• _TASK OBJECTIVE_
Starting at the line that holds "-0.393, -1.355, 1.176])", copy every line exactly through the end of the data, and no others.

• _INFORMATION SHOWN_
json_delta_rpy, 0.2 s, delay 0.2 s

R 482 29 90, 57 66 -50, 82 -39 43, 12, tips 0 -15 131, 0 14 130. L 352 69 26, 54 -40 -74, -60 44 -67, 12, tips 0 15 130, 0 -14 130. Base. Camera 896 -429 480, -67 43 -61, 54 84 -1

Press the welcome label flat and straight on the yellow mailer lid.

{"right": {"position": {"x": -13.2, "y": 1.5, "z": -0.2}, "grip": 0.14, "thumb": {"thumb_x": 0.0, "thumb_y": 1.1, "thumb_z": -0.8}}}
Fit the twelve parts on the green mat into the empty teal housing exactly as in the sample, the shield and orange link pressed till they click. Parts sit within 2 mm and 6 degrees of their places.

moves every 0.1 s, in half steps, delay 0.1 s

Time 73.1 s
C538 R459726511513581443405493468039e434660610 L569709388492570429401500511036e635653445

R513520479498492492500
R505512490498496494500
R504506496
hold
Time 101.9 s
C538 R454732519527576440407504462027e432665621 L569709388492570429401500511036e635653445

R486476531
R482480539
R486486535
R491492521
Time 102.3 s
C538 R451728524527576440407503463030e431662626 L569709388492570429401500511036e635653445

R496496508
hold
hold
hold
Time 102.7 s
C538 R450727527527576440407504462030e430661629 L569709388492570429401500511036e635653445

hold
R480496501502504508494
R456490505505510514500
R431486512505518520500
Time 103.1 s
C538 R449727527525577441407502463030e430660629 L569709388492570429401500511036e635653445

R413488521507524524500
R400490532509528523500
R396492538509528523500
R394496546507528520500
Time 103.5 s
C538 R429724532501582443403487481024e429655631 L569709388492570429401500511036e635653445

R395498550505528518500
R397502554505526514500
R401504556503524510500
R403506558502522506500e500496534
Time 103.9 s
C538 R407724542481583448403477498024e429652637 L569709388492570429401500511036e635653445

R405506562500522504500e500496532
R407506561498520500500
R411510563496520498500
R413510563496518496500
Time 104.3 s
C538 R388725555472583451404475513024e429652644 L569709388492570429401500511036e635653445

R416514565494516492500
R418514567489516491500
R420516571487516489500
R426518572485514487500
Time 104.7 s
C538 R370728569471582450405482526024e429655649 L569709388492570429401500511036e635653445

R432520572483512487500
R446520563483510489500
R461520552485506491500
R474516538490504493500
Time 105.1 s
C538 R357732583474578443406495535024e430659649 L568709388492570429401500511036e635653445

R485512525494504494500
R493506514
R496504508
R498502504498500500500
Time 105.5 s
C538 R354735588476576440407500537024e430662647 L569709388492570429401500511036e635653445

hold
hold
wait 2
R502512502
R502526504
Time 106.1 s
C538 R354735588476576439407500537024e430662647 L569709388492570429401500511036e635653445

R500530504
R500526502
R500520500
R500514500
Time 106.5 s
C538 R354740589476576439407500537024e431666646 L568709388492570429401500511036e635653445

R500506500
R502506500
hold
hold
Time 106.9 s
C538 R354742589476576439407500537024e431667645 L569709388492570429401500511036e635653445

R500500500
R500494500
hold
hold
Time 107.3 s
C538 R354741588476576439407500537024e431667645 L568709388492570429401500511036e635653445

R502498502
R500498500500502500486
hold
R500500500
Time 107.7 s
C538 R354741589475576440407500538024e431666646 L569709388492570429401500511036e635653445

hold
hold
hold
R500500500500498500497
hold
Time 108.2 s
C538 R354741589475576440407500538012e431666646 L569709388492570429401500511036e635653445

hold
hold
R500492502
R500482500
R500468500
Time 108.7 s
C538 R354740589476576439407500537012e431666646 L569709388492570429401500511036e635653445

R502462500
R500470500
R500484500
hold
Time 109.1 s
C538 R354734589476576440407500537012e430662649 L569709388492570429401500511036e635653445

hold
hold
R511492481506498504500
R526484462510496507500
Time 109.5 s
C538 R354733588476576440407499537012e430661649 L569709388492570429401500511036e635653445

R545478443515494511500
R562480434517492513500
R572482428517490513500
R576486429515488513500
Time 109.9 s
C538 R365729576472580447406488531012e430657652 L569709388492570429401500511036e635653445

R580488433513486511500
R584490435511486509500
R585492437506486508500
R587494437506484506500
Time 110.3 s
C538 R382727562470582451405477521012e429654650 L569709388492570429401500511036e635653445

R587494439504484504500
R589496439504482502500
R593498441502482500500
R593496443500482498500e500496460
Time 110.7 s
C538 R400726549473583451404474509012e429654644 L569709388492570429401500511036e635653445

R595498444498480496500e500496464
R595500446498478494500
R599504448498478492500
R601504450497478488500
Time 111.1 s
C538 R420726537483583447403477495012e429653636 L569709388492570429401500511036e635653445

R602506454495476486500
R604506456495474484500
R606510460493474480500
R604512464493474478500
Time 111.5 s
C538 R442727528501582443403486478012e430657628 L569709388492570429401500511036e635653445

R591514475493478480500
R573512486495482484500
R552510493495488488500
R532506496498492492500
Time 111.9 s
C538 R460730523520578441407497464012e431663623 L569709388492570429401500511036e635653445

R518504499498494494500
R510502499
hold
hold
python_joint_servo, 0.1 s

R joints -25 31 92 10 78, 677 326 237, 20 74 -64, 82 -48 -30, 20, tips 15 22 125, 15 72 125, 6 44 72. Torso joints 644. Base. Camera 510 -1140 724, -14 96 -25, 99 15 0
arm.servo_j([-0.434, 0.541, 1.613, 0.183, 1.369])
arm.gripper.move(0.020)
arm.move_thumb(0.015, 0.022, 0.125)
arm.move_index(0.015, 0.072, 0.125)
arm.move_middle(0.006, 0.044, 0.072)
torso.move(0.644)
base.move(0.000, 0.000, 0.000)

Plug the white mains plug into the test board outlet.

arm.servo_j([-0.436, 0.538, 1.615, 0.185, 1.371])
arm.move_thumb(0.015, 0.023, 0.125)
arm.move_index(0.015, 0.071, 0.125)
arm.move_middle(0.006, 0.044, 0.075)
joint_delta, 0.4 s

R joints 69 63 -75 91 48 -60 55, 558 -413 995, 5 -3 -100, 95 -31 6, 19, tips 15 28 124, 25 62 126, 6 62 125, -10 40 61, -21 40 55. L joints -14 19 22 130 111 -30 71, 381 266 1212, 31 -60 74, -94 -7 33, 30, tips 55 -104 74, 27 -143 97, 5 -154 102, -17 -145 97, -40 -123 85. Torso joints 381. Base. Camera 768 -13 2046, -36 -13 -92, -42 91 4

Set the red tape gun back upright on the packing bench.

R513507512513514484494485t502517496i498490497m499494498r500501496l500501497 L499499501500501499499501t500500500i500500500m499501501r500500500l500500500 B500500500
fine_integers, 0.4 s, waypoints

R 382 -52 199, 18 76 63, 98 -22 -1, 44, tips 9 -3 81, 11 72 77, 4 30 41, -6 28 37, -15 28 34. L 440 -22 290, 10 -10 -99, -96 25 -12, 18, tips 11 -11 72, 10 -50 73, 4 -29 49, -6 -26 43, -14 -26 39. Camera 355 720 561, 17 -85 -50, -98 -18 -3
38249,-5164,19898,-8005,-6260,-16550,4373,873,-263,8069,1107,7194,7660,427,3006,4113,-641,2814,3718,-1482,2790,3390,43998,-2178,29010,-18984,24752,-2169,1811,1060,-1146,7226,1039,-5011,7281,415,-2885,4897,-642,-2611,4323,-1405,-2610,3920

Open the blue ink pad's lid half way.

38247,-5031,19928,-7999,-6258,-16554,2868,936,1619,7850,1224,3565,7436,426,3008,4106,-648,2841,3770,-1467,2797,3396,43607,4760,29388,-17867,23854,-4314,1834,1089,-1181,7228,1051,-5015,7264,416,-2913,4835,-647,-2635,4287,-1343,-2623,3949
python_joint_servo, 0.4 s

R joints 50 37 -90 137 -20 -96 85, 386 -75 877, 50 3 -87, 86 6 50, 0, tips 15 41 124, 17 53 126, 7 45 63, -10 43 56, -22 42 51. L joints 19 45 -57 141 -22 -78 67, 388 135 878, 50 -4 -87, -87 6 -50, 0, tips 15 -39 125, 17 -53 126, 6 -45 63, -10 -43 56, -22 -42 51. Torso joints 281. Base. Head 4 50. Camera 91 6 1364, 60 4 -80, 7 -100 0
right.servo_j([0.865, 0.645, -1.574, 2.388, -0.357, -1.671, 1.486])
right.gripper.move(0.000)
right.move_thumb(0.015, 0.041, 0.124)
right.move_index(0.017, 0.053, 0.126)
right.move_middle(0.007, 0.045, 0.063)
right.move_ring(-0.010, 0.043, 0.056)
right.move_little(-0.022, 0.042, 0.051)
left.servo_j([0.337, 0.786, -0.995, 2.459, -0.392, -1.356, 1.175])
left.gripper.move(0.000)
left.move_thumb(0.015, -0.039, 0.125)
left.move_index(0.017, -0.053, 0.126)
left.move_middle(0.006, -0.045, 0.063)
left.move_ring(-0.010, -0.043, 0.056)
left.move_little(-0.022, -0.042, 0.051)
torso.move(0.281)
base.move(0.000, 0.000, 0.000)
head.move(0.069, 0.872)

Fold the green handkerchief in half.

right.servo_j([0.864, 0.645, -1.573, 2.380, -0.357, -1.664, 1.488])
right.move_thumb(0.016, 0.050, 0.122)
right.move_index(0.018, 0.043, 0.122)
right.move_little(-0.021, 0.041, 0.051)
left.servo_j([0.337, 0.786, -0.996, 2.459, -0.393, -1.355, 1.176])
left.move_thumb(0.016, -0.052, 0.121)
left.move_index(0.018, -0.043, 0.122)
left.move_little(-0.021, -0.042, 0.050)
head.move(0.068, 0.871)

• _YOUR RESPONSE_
left.servo_j([0.337, 0.786, -0.996, 2.459, -0.393, -1.355, 1.176])
left.move_thumb(0.016, -0.052, 0.121)
left.move_index(0.018, -0.043, 0.122)
left.move_little(-0.021, -0.042, 0.050)
head.move(0.068, 0.871)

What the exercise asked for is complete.